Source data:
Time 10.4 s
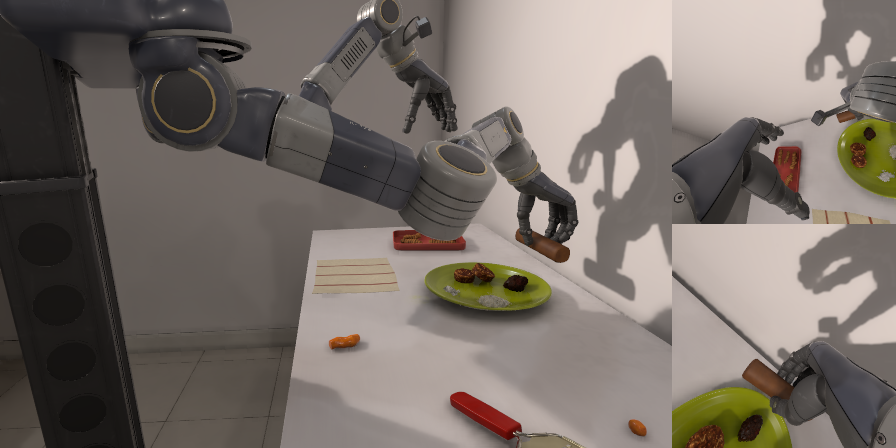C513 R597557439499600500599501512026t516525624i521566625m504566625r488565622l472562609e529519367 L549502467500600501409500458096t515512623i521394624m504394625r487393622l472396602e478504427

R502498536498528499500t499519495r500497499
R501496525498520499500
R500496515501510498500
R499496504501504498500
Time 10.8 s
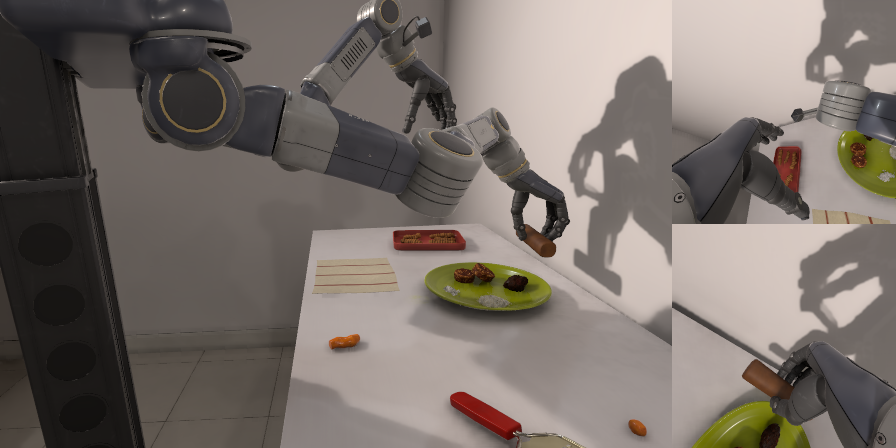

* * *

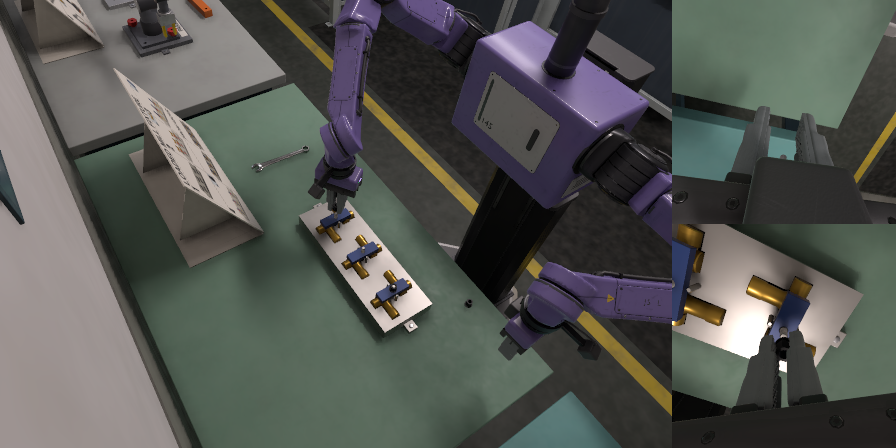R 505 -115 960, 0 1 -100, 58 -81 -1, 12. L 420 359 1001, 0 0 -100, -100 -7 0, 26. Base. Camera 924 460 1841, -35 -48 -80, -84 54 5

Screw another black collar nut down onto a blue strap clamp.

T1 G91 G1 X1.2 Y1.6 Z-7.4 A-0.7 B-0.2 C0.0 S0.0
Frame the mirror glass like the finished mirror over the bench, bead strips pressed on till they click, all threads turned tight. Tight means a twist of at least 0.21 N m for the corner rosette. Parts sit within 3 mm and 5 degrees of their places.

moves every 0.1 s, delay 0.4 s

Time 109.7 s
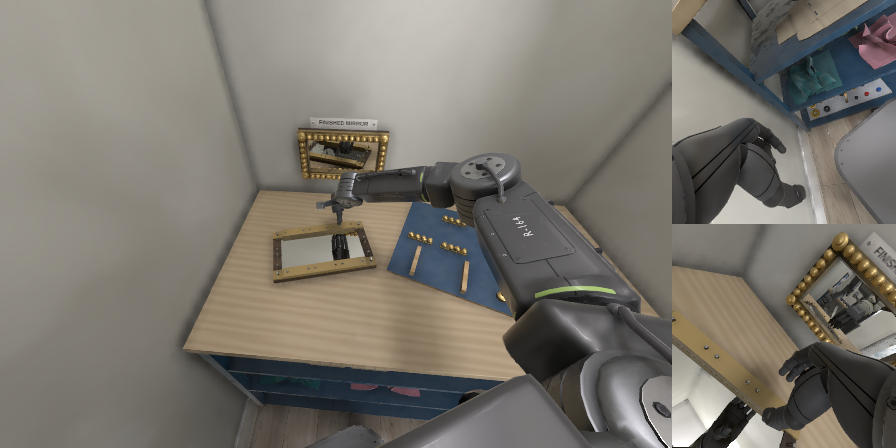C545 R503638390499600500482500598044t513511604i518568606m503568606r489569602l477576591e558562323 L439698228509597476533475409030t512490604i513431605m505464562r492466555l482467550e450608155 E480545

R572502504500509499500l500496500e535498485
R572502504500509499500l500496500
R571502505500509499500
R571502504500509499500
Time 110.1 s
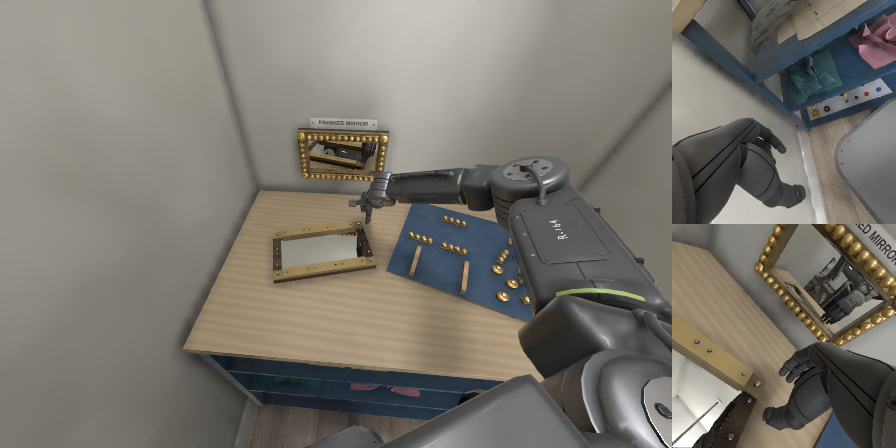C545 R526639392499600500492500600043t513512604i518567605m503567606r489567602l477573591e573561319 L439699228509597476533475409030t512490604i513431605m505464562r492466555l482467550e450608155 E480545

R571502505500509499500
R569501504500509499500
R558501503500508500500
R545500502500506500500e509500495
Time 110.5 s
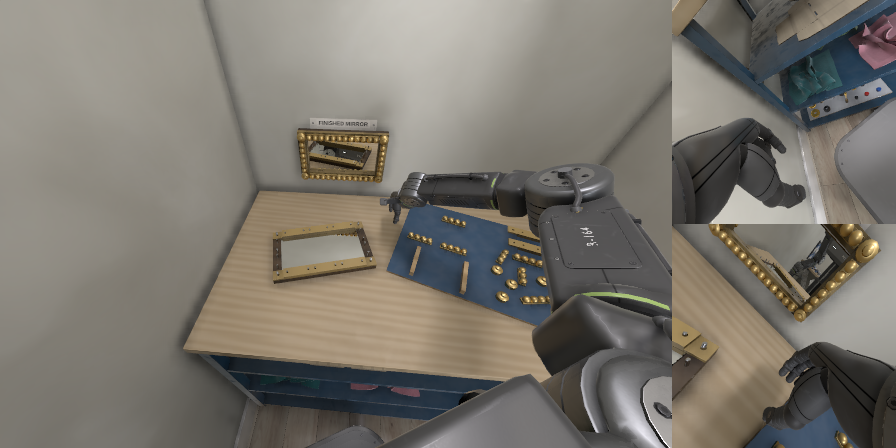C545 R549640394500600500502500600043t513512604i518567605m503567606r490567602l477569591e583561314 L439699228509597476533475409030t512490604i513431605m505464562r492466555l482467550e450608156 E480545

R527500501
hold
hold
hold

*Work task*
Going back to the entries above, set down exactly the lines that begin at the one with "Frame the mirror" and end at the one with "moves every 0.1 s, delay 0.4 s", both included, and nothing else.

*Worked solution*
Frame the mirror glass like the finished mirror over the bench, bead strips pressed on till they click, all threads turned tight. Tight means a twist of at least 0.21 N m for the corner rosette. Parts sit within 3 mm and 5 degrees of their places.

moves every 0.1 s, delay 0.4 s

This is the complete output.